A unique feature about welding is that, in most instances, the process itself, along with some basic physics principles, prevents misuse. For example, if you’re welding out of position (horizontal, vertical-up, or overhead), gravity will mostly prevent you from depositing an excessively large weld bead. Welding in the flat position, especially in groove weld joints, allows the welding process to deposit very large weld beads, either by slowing the travel speed down or using excessive weld deposition rates in order to fill up the joint.

This is particularly true with weld joints that require multiple passes to fill. You may think you are saving time by depositing large beads and thereby reducing the number of weld passes required to fill the joint, but the integrity of the weld metal and base material may be compromised.

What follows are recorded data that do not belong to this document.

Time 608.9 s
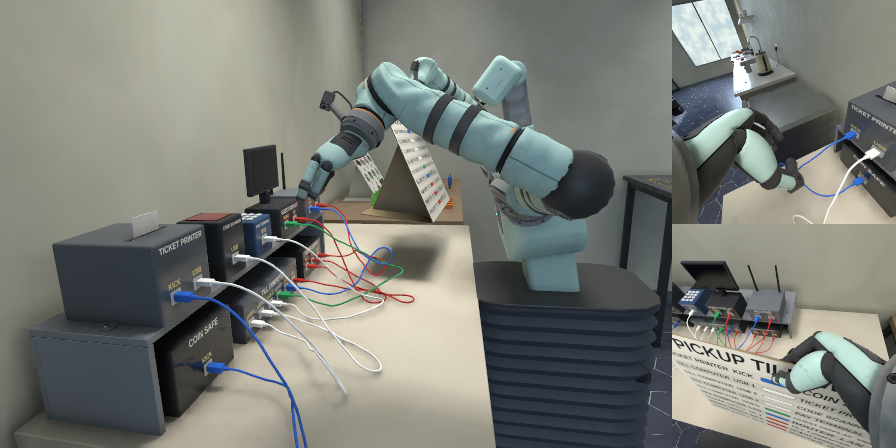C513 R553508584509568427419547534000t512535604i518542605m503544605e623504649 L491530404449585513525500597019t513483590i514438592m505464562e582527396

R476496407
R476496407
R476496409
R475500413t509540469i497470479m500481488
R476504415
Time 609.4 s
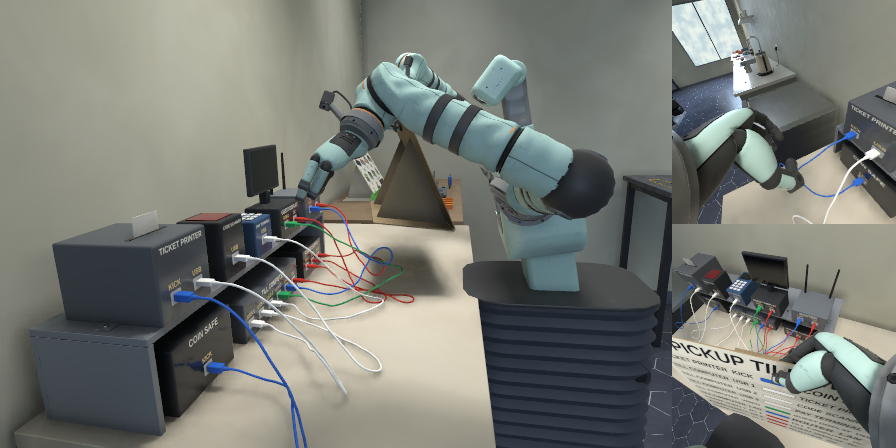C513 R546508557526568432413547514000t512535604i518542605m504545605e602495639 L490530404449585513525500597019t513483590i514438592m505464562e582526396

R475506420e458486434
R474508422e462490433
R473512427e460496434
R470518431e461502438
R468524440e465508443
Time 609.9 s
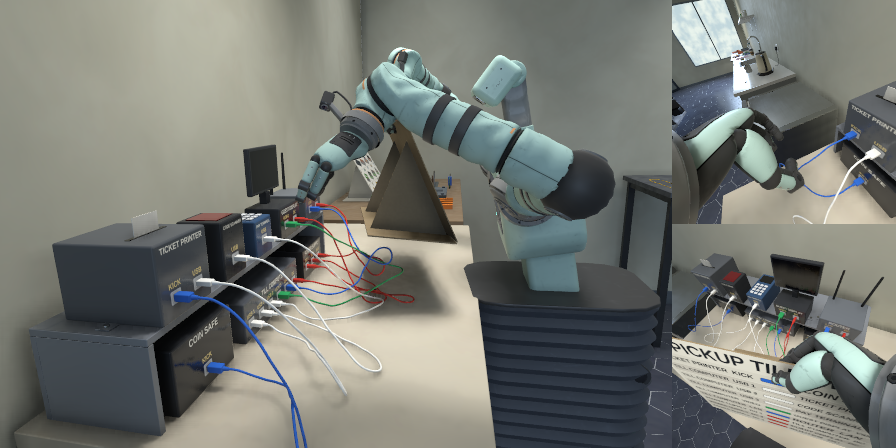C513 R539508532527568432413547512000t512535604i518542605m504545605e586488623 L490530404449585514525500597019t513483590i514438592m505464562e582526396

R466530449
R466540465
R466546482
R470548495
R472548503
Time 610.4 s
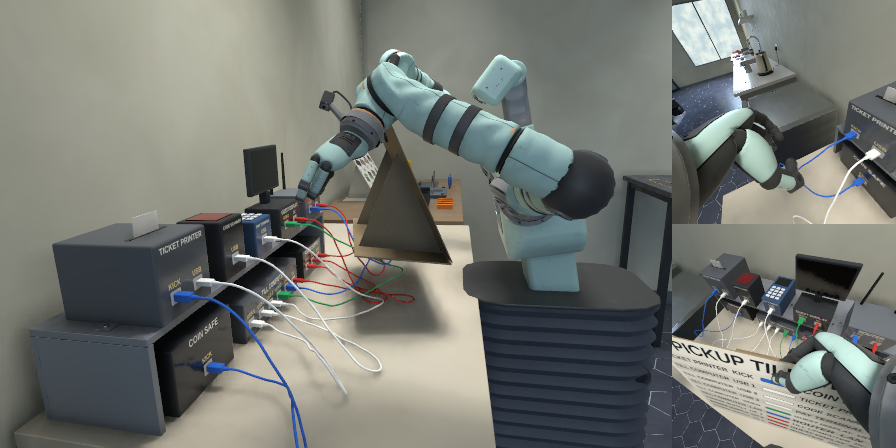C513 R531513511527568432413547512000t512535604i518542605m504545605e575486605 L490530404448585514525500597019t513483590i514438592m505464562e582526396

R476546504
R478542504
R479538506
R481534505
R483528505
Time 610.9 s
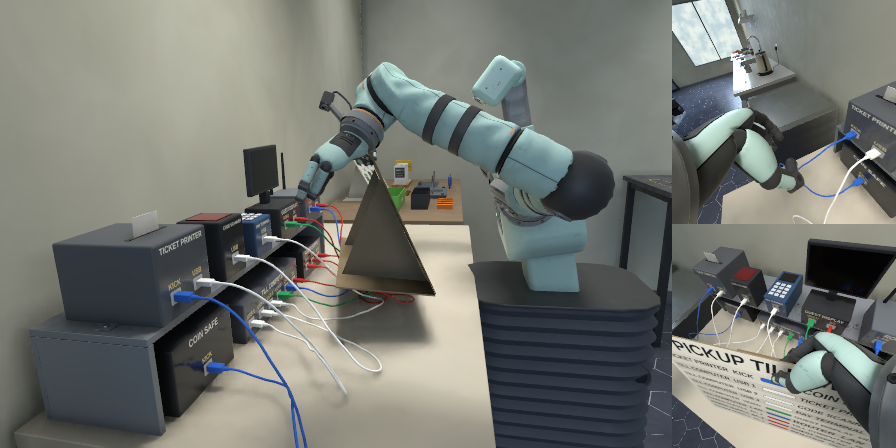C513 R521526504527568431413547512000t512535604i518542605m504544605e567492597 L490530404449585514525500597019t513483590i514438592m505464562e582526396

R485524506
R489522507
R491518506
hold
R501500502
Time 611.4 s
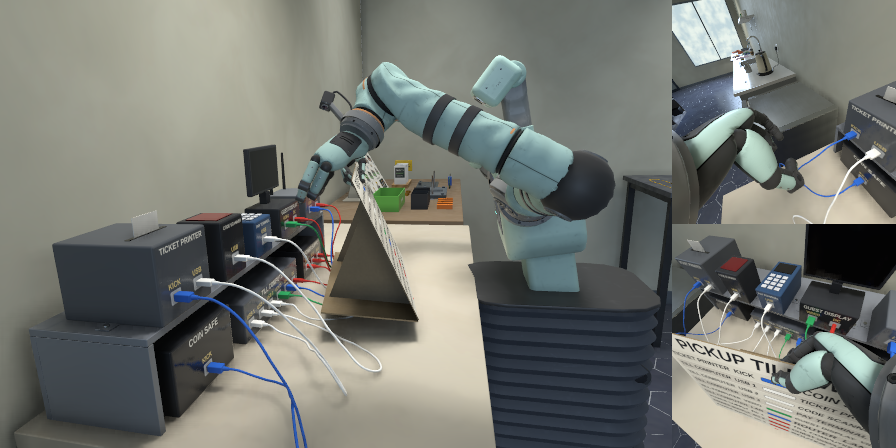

With SAW you have the ability to increase the welding parameters and still produce a weld that has a satisfactory appearance. But if the heat input is not controlled properly, the weld may in fact have poor mechanical properties. In your situation, if we take a 5/32-in.-dia. SAW wire, weld at 14 IPM, and increase to 34 V and 900 amps, the heat input is now calculated at 131.1 kJ/in. At this high value, we expect to see a significant decrease in toughness. This is why PQRs are welded to establish the maximum welding parameters to deliver the required mechanical properties.

As we mentioned earlier, it is important to follow recommended preheating guidelines, to stay under the recommended maximum interpass temperature and heat input, and finally to control the cooling rate of the weld.

We will discuss how to optimize the process for improved throughput in Part II.